I resist this urge. That way lies madness. And I am already enough.

Instead, I am making more of an effort to 1) communicate what I am doing to my direct supervisor, and 2) to initiate more positive interactions with my peers and my staff. At both of these efforts I am succeeding inconsistently. I have hope that this, like any habit, is a practice that will grow over time until it becomes a regular routine.

My colleagues and I are engaged in the process of reinventing our formerly on campus, in person college to be a hybrid operation with a diffused workforce and a diffused student body. This reinvention would be challenging in the best of circumstances, and these are not that.

I have criticized my current employer here, but I want to be clear that I don’t fault them. The kinds of issues I raise here are common across enterprises. The increase in remote work since the beginning of the pandemic and continuing with the current geopolitical situation have changed a lot about the way we (individuals) work and the way organizations operate. My colleagues and I have not, I think, done a good job of finding new ways to build and maintain collegial community among a diffused workforce.
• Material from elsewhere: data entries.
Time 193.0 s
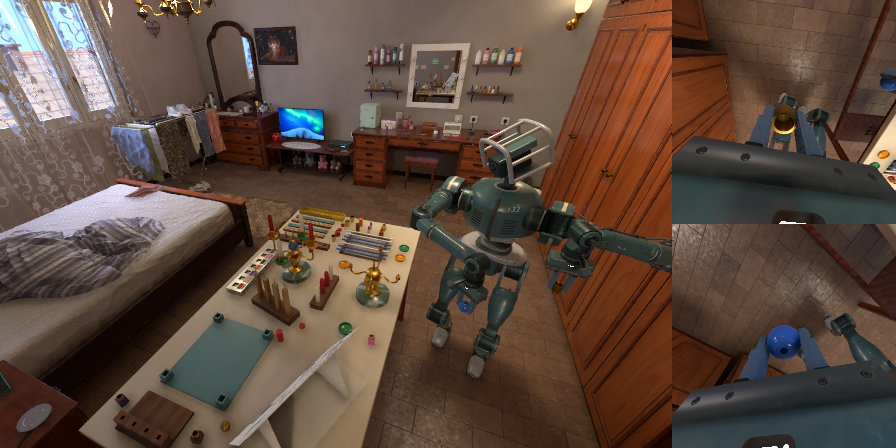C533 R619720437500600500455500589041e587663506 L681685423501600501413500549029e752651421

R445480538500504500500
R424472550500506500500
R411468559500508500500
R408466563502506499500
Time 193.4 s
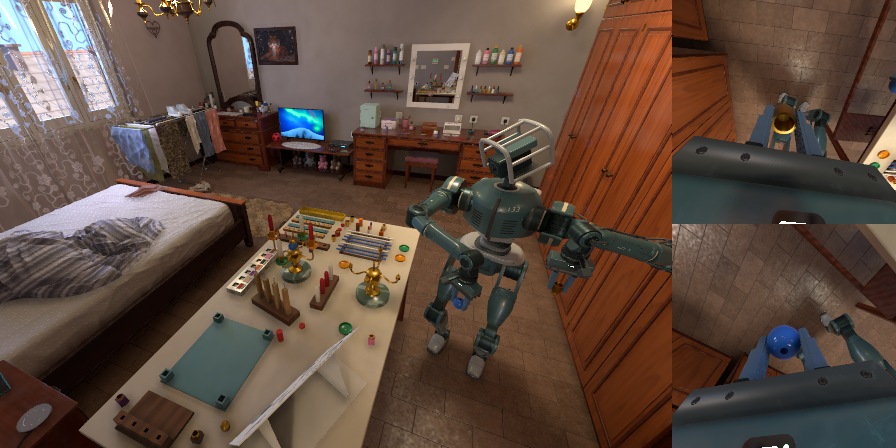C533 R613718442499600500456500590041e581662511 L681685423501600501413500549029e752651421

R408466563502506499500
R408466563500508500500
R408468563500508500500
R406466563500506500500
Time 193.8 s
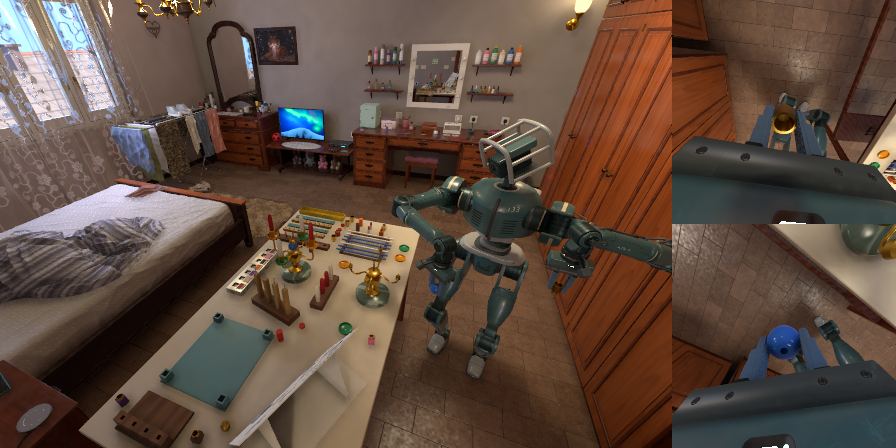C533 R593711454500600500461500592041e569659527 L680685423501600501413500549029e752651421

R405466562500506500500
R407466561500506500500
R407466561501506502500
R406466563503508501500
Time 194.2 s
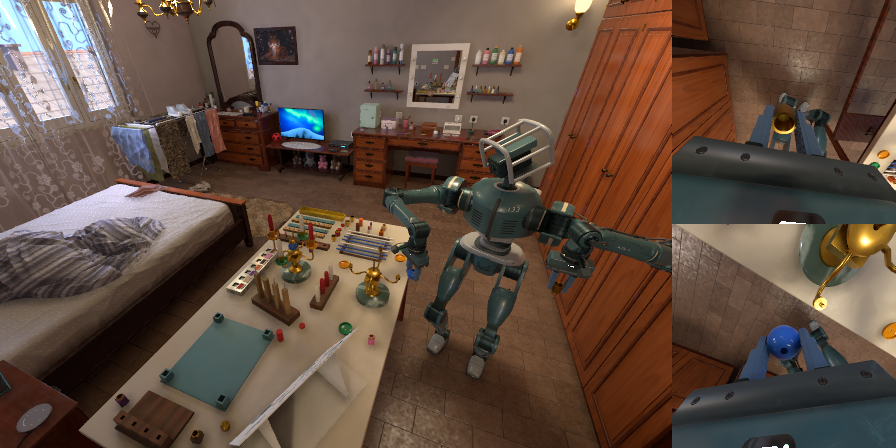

We’re certainly not alone in this, of course. Early in the pandemic no-one had spare brain cells or sufficient energy to think think creatively about collegiality. And I don’t have any good suggestions about how to fix it now, but it’s something we should acknowledge, at least. As remote work continues to be part of our lives, we need to do something differently than we have been.

Remote work has a lot of value. For many workers, the ongoing pandemic has resulted in a greater degree of choice about whether and when to work in person or remotely and greater tools to make remote work successful, and these are by and large good things! I suspect, though, that other people may have experienced a similar dynamic in remote work, and I think this aspect of the modality needs more attention.

What has your experience with remote work been?